Digestion and Absorption of Fats
- Triglycerides and phospholipids are broken down by lipase into fatty acids and glycerol.
- Bile salts help form micelles.
- Micelles are absorbed across the cell membrane and then form chylomicrons.
- Chylomicrons are secreted into the basolateral space and carried in the lacteals.
Vitamins and Minerals
- Iron:
- Haem-iron (from animal sources) is easily absorbed.
- Non-haem iron (from plant sources) is converted from ferric Fe3+ to ferrous Fe2+ for better absorption.
- HCl and Vitamin C promote this conversion.
- Absorbed in the duodenum.
- Vitamin B12:
- Binds to intrinsic factor (from parietal cells).

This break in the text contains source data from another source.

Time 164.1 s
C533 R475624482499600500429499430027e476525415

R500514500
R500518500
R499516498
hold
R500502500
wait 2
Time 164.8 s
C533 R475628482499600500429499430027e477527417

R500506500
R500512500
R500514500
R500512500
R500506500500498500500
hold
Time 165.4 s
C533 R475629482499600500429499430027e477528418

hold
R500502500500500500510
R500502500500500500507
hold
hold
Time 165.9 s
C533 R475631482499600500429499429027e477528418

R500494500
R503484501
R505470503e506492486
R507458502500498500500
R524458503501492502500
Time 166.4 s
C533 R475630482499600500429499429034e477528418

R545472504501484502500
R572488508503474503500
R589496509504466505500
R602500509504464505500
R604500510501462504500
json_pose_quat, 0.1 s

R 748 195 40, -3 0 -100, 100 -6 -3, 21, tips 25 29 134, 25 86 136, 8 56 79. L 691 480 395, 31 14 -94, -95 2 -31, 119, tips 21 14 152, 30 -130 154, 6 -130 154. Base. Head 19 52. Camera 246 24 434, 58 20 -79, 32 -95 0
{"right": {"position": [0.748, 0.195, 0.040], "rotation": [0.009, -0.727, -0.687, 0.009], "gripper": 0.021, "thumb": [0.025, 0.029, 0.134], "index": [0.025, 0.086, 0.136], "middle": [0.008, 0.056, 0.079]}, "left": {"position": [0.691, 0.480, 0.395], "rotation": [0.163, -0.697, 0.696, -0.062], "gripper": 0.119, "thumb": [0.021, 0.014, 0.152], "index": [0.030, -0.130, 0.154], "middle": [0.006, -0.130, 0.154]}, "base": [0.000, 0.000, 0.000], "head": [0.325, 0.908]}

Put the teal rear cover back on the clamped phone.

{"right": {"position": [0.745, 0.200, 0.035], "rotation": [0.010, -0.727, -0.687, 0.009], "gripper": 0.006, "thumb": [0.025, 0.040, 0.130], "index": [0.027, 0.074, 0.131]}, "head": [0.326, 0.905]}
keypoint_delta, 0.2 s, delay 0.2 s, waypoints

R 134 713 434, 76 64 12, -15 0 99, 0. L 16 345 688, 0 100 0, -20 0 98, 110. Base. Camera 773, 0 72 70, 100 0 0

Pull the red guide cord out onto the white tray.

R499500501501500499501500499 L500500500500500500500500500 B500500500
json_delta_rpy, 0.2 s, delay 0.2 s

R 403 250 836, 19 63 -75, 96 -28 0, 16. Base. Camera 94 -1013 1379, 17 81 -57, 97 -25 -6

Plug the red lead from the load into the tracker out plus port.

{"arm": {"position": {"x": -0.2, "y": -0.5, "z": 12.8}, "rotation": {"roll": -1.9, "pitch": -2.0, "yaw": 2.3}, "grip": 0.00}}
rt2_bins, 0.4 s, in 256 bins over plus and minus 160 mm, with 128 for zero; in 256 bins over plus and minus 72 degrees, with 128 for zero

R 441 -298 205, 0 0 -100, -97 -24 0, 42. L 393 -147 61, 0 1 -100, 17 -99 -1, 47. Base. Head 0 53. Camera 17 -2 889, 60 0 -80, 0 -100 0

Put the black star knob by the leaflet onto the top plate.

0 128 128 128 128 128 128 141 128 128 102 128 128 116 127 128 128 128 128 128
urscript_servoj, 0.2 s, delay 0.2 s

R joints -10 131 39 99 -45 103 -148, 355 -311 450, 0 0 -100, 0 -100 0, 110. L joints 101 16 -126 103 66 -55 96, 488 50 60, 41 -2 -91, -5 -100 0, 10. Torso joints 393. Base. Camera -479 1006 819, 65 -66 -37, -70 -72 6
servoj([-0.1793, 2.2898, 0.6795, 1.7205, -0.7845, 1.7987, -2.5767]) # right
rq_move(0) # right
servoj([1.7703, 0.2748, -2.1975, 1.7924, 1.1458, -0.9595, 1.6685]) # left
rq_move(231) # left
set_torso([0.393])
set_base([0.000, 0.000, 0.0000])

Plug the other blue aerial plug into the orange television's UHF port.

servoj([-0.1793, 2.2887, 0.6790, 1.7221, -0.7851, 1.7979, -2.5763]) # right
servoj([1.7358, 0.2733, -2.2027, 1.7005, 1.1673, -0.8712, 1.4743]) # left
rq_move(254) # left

- Absorbed in the terminal ileum.
- Sources: Meat, eggs, milk.
- Folic acid:
- Absorbed in the jejunum.
- Sources: Green leafy vegetables.
- Vitamins A, D, E, K:
- Fat-soluble vitamins.
- Require adequate bile acid secretion.
Large Intestine/Colon
- Major function: Reabsorption of water and electrolytes
- Undigested, unabsorbed material turns into faeces
- Contains up to 500 species of bacteria
Large Intestine/Colon
- Elimination of faeces:
- Movement of faecal material into the rectum signals parasympathetic neurons in the spinal cord.
- Defecation reflex:
- Rectum contracts.
- Internal sphincter relaxes.
- Brainstem and thalamus send signals to relax the external sphincter at a convenient time.